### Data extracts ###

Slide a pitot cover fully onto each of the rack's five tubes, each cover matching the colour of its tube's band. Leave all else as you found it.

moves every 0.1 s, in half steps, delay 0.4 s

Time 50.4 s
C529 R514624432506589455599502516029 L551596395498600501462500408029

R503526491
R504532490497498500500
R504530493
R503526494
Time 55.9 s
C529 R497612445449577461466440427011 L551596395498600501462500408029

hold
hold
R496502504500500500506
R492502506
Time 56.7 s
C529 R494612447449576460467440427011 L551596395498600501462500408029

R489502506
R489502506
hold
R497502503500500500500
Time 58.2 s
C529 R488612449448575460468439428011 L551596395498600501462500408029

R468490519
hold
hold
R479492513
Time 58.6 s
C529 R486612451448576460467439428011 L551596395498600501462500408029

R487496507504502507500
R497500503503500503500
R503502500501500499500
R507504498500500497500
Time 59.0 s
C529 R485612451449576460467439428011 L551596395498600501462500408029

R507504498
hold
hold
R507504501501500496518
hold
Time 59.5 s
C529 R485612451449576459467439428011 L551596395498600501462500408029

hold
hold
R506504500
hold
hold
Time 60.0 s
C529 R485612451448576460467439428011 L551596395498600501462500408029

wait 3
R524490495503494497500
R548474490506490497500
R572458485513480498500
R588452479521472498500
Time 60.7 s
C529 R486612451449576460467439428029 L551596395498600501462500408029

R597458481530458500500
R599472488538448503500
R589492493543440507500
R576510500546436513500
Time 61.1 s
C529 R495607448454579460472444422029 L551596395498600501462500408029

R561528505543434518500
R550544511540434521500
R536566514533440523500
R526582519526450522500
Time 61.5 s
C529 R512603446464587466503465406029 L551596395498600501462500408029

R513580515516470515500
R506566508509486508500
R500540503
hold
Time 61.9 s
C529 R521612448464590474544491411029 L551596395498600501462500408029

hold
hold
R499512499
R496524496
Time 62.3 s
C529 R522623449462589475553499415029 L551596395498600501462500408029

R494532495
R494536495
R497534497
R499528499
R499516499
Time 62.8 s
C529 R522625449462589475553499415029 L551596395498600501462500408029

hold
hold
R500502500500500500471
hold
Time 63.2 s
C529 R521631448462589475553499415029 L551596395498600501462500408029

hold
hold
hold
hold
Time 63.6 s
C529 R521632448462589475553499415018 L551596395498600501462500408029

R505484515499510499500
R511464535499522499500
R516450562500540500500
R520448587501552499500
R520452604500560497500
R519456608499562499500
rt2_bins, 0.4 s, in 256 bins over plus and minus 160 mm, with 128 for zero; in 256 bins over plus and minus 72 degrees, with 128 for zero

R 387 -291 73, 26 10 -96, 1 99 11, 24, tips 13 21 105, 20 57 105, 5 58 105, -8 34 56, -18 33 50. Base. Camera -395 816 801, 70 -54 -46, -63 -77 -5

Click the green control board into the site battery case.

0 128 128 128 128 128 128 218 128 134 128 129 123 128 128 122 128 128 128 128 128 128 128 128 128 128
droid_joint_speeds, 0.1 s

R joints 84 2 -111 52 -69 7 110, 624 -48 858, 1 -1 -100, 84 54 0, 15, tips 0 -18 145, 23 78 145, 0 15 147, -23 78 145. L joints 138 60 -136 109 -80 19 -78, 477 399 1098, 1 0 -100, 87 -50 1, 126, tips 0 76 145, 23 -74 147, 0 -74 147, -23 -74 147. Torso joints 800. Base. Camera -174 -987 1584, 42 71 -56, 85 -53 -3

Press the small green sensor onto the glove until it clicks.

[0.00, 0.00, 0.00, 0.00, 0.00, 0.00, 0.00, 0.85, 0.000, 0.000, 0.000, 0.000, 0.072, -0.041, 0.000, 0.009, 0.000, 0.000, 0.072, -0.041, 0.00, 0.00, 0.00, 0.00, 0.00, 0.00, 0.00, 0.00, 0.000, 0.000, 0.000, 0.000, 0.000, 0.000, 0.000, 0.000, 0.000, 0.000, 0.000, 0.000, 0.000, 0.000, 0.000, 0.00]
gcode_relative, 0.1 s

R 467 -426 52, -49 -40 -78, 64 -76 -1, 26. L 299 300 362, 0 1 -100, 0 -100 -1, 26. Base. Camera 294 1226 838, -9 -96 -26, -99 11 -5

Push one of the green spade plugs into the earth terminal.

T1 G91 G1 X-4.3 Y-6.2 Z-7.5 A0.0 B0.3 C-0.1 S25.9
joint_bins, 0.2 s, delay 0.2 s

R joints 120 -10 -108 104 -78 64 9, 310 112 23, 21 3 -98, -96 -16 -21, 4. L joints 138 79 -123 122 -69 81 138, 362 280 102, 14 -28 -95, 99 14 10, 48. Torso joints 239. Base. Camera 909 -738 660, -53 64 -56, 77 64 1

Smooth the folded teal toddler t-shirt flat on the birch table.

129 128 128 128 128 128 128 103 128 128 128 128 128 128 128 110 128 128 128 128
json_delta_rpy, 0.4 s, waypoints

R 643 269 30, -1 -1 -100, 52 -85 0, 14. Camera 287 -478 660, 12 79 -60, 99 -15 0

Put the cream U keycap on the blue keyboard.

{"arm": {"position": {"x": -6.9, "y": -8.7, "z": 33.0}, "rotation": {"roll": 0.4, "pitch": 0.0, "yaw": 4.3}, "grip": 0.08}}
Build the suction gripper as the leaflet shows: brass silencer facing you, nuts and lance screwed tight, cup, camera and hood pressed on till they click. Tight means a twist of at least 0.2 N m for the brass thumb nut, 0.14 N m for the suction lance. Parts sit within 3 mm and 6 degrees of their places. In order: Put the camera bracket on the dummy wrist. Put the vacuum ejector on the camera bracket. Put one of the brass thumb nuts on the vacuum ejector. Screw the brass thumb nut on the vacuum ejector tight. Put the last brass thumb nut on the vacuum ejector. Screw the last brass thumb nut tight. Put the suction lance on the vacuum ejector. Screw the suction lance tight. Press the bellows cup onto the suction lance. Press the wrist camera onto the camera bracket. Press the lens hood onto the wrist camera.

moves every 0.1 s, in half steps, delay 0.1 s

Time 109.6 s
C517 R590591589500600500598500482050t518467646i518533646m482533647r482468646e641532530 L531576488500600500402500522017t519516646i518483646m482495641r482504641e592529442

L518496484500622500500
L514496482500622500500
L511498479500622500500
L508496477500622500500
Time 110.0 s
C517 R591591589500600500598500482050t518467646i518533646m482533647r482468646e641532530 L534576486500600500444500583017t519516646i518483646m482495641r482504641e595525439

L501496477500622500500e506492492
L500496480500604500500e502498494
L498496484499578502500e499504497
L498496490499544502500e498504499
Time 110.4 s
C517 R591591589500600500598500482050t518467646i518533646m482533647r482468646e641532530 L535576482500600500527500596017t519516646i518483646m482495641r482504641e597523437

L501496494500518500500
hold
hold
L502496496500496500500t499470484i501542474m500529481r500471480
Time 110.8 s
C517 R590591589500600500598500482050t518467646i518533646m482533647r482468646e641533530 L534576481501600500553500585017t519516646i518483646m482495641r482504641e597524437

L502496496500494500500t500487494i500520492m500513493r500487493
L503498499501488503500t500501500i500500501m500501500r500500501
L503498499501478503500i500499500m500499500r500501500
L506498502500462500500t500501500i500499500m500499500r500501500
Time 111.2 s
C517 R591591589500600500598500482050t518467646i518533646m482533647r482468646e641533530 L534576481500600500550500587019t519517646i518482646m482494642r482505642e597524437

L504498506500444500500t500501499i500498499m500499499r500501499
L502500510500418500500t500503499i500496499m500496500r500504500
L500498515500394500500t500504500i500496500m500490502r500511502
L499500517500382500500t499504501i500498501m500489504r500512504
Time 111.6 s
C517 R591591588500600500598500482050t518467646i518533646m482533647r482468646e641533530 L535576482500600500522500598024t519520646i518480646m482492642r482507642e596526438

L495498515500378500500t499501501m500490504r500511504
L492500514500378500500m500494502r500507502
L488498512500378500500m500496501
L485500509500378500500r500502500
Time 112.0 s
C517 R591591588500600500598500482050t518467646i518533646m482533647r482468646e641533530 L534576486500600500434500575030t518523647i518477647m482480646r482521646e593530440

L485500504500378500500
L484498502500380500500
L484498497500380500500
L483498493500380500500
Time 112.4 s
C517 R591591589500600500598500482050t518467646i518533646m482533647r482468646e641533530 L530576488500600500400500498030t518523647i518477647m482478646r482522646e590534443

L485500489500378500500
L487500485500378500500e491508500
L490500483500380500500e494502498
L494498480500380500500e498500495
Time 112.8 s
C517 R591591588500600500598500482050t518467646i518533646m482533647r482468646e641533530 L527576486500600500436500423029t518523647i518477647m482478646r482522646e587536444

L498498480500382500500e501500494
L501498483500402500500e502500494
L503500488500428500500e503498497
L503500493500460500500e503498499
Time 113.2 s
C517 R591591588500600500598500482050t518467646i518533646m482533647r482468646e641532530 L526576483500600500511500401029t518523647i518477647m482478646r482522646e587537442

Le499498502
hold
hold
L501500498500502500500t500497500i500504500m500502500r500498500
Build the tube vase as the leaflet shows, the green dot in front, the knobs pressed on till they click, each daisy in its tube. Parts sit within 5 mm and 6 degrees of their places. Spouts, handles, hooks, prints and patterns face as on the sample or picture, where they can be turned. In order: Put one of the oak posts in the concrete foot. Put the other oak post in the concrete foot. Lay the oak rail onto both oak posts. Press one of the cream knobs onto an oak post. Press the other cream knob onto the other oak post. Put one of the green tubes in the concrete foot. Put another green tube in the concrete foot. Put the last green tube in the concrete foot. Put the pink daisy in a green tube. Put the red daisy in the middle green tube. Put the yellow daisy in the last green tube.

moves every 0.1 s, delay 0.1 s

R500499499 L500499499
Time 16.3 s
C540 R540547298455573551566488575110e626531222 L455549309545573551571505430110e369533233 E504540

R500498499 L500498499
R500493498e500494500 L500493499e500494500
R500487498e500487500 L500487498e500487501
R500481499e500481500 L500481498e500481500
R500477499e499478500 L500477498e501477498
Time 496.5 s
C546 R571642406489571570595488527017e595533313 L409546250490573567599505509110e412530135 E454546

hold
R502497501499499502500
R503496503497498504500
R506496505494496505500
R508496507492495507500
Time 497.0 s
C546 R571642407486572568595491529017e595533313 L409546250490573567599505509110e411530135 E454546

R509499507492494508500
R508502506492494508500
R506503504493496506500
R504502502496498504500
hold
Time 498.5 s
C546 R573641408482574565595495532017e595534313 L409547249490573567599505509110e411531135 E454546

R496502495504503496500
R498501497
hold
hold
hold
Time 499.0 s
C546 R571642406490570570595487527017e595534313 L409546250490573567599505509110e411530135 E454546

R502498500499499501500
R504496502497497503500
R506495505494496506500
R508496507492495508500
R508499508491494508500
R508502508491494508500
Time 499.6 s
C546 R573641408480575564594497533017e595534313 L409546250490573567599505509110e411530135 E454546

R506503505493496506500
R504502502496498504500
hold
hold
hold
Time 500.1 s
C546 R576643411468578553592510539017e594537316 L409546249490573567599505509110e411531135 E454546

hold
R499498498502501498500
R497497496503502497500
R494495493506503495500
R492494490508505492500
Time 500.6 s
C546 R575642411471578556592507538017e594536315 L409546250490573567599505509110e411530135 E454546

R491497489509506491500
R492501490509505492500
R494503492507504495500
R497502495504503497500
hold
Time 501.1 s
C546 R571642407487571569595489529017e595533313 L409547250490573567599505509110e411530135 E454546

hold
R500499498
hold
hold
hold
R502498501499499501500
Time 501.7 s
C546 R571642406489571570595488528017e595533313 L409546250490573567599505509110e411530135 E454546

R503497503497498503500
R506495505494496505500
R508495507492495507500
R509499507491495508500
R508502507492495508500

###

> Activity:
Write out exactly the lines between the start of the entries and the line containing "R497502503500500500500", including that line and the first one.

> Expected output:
Slide a pitot cover fully onto each of the rack's five tubes, each cover matching the colour of its tube's band. Leave all else as you found it.

moves every 0.1 s, in half steps, delay 0.4 s

Time 50.4 s
C529 R514624432506589455599502516029 L551596395498600501462500408029

R503526491
R504532490497498500500
R504530493
R503526494
Time 55.9 s
C529 R497612445449577461466440427011 L551596395498600501462500408029

hold
hold
R496502504500500500506
R492502506
Time 56.7 s
C529 R494612447449576460467440427011 L551596395498600501462500408029

R489502506
R489502506
hold
R497502503500500500500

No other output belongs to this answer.